The example below demonstrates how to use an arbitrary GLSL program and transfer function to render a volume. The fragment shader used in this example is capable of computing the volume gradient and per-pixel lighting in real-time with up to 4 lights at the same time. It's also capable of taking advantage of a precomputed normal-texture to speedup the lighting computations. You can drag and drop in the window any supported volume data to visualize it. The mouse wheel is used to modifies the rendering based on the specific technique.

Summary of the technique

Essentally this technique renders a cube with 3d texture coordinates, that is, at each corner of the cube corresponds a corner of the volume texture. We then generate for each interpolated texel the xyz objects space position, to do so we pass such position from the vertex shader to the fragment shader using a 'varying' variable. Once we have such position in the fragment shader we subtract the object space eye position to retrieve the ray vector that goes from the center of the camera through the current fragment. Such vector can then be used to start traversing the volume texture. The starting point of such traversal, in texture coordinates, is simply the 3d texture coordinate of the current fragment. We then iterate through the ray using the particular volume visualization tecnique until we reach one of the borders of the 3D texture.

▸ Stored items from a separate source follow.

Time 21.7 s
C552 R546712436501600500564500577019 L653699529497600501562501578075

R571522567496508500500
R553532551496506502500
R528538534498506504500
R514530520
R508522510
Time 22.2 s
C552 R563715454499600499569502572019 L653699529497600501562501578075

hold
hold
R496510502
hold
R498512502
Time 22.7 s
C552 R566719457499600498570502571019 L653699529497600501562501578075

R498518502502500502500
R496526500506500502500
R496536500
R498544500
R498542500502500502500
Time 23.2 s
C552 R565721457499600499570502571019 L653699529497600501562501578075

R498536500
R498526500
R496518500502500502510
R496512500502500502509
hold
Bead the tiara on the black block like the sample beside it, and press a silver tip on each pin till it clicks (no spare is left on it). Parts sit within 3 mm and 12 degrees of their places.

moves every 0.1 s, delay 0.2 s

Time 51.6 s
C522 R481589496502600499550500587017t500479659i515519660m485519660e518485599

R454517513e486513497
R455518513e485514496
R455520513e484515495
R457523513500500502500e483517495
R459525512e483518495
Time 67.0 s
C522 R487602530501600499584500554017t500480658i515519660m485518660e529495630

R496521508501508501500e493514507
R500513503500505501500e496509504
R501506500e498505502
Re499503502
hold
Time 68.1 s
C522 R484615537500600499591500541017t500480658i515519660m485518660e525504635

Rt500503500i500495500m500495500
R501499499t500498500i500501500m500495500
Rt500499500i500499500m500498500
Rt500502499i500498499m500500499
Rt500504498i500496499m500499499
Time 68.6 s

Note that some tecniques require a front to back ray casting (such as isosuface), some others benefit from a back to front ray casting (integration based methods) and for some others the ray casting direction is indifferent (such as for MIP). To raycast back to front we render the back facing polygons of the cube (so that we start from the furthest away texels) and compute the ray direction as eye.xyz - fragment.xyz. On the other hand, to raycast front to back, we render the front facing polygons of the cube (so that we start from the texels closest to the camera) and compute the ray direction as fragment.xyz - eye.xyz (i.e. we invert the direction).

That's it! The actual code implementing the bare bone infrastructure is surprisingly simple and small, all the rest is glue code and ancillary logic.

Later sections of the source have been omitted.